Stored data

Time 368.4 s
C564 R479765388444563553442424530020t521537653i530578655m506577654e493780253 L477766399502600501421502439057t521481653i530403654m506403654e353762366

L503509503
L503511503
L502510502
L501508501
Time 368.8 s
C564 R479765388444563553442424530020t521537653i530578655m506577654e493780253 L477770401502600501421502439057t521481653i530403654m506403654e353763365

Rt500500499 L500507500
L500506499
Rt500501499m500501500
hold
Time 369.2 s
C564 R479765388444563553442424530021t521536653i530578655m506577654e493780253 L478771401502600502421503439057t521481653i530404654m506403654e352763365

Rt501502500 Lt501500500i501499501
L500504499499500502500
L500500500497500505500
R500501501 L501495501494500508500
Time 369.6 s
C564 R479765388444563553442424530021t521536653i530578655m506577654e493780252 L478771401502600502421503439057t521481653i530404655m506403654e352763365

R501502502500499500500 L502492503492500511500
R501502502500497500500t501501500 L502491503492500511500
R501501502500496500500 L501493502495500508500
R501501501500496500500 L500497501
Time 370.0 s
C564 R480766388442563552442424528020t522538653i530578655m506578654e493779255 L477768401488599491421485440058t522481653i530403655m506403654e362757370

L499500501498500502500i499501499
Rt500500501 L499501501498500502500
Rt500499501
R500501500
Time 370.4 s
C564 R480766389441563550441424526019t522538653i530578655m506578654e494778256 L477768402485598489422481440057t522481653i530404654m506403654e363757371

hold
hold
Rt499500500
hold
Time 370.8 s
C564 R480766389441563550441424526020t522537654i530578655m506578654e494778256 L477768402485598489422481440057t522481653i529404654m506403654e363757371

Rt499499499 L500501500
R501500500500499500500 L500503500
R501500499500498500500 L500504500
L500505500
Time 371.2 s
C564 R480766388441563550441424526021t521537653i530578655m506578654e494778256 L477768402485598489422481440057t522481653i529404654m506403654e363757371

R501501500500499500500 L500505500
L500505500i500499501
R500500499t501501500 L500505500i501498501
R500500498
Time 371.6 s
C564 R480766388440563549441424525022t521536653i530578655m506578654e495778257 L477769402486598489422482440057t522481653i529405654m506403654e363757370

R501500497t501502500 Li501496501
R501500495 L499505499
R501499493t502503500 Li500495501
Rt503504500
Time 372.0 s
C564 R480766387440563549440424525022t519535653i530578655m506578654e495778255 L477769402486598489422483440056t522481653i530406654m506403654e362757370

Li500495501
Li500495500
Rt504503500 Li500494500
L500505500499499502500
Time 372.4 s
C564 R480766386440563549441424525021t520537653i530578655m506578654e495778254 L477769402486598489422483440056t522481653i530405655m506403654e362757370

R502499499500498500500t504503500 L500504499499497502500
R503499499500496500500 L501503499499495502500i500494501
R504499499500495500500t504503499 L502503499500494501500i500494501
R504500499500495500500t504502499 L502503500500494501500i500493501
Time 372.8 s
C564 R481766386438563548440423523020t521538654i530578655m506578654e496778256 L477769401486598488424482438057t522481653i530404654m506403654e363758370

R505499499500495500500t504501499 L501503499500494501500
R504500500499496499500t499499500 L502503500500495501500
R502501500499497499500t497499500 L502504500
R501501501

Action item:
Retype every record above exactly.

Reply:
Time 368.4 s
C564 R479765388444563553442424530020t521537653i530578655m506577654e493780253 L477766399502600501421502439057t521481653i530403654m506403654e353762366

L503509503
L503511503
L502510502
L501508501
Time 368.8 s
C564 R479765388444563553442424530020t521537653i530578655m506577654e493780253 L477770401502600501421502439057t521481653i530403654m506403654e353763365

Rt500500499 L500507500
L500506499
Rt500501499m500501500
hold
Time 369.2 s
C564 R479765388444563553442424530021t521536653i530578655m506577654e493780253 L478771401502600502421503439057t521481653i530404654m506403654e352763365

Rt501502500 Lt501500500i501499501
L500504499499500502500
L500500500497500505500
R500501501 L501495501494500508500
Time 369.6 s
C564 R479765388444563553442424530021t521536653i530578655m506577654e493780252 L478771401502600502421503439057t521481653i530404655m506403654e352763365

R501502502500499500500 L502492503492500511500
R501502502500497500500t501501500 L502491503492500511500
R501501502500496500500 L501493502495500508500
R501501501500496500500 L500497501
Time 370.0 s
C564 R480766388442563552442424528020t522538653i530578655m506578654e493779255 L477768401488599491421485440058t522481653i530403655m506403654e362757370

L499500501498500502500i499501499
Rt500500501 L499501501498500502500
Rt500499501
R500501500
Time 370.4 s
C564 R480766389441563550441424526019t522538653i530578655m506578654e494778256 L477768402485598489422481440057t522481653i530404654m506403654e363757371

hold
hold
Rt499500500
hold
Time 370.8 s
C564 R480766389441563550441424526020t522537654i530578655m506578654e494778256 L477768402485598489422481440057t522481653i529404654m506403654e363757371

Rt499499499 L500501500
R501500500500499500500 L500503500
R501500499500498500500 L500504500
L500505500
Time 371.2 s
C564 R480766388441563550441424526021t521537653i530578655m506578654e494778256 L477768402485598489422481440057t522481653i529404654m506403654e363757371

R501501500500499500500 L500505500
L500505500i500499501
R500500499t501501500 L500505500i501498501
R500500498
Time 371.6 s
C564 R480766388440563549441424525022t521536653i530578655m506578654e495778257 L477769402486598489422482440057t522481653i529405654m506403654e363757370

R501500497t501502500 Li501496501
R501500495 L499505499
R501499493t502503500 Li500495501
Rt503504500
Time 372.0 s
C564 R480766387440563549440424525022t519535653i530578655m506578654e495778255 L477769402486598489422483440056t522481653i530406654m506403654e362757370

Li500495501
Li500495500
Rt504503500 Li500494500
L500505500499499502500
Time 372.4 s
C564 R480766386440563549441424525021t520537653i530578655m506578654e495778254 L477769402486598489422483440056t522481653i530405655m506403654e362757370

R502499499500498500500t504503500 L500504499499497502500
R503499499500496500500 L501503499499495502500i500494501
R504499499500495500500t504503499 L502503499500494501500i500494501
R504500499500495500500t504502499 L502503500500494501500i500493501
Time 372.8 s
C564 R481766386438563548440423523020t521538654i530578655m506578654e496778256 L477769401486598488424482438057t522481653i530404654m506403654e363758370

R505499499500495500500t504501499 L501503499500494501500
R504500500499496499500t499499500 L502503500500495501500
R502501500499497499500t497499500 L502504500
R501501501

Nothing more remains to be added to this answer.